The Strategy Behind Bunq’s Delay in Pursuing Equity Finance

3 min read

The emergence of digital-first banks has significantly reshaped the financial services landscape in recent years. With an increasing number of investors throwing their weight behind these neo-banks, it comes as no surprise that Bunq, based in the Netherlands, has also successfully secured substantial funding, raising €193 million in 2021 and an additional €128 million more recently. However, what sets Bunq apart is their decision to delay external investment until a relatively advanced stage in the bank’s development.

The choice of founder and CEO Ali Niknam to self-fund the company prior to 2021 has sparked inquiries into his strategic approach. When questioned about this decision, Niknam disclosed that his primary focus was on product development and building a sustainable business.

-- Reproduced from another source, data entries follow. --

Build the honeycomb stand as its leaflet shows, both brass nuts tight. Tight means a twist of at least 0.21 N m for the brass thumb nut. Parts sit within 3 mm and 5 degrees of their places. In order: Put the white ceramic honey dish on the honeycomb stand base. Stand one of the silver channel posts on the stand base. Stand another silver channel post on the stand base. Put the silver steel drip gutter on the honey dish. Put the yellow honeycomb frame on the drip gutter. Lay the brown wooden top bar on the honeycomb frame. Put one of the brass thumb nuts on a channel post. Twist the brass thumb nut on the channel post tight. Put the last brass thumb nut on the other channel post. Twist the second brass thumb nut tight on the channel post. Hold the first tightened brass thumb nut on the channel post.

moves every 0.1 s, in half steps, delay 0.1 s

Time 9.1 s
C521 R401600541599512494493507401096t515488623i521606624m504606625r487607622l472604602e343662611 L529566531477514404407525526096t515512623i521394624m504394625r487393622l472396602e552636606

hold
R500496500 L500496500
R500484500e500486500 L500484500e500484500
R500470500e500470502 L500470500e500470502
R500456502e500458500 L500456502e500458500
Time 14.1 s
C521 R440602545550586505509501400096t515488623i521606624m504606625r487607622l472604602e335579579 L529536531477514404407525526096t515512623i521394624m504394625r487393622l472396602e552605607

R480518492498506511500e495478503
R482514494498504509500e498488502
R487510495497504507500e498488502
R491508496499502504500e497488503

He underscored the significance of not allowing fundraising activities to overshadow the original vision for the bank. This strategy granted him the freedom to design products without external pressures and to pursue initiatives such as tree planting.

Despite the proliferation of neo-banks in the market, Bunq has carved out a distinctive position in the European banking sector. Recent reports have indicated a sharp increase in deposits, from €1.7 billion to €7 billion, as well as a 488% surge in gross interest income. This success can be attributed to their entrepreneurial foresight, as Niknam identified an opening in the aftermath of the financial services crisis and growing dissatisfaction with traditional banks, leading to the establishment of Bunq in 2012, before subsequently venturing into the U.K. market.

With regards to pursuing external investment, Niknam stressed the importance of timing. Waiting until the bank’s culture and product development approach had fully solidified reduced the risk of decision-making being influenced by external pressures. This strategic maneuver provided Bunq with the clarity required to align its focus on users and product offerings.

Looking ahead, obtaining a U.K. eMoney license will enable Bunq to provide services to British customers. This move holds significant weight post-Brexit, as the U.K. is no longer part of Europe’s banking regulation system. Despite the regulatory hurdles, Bunq remains steadfast in its commitment to serving the U.K. market, with ongoing negotiations with the U.K. regulator.

In sum, Bunq’s journey in the financial services industry stands as a testament to their dedication to creating user-centric products and staying true to their entrepreneurial principles. As they press forward with expansion and innovation, their unwavering focus remains on delivering value to their customers and effecting positive change in the banking sector.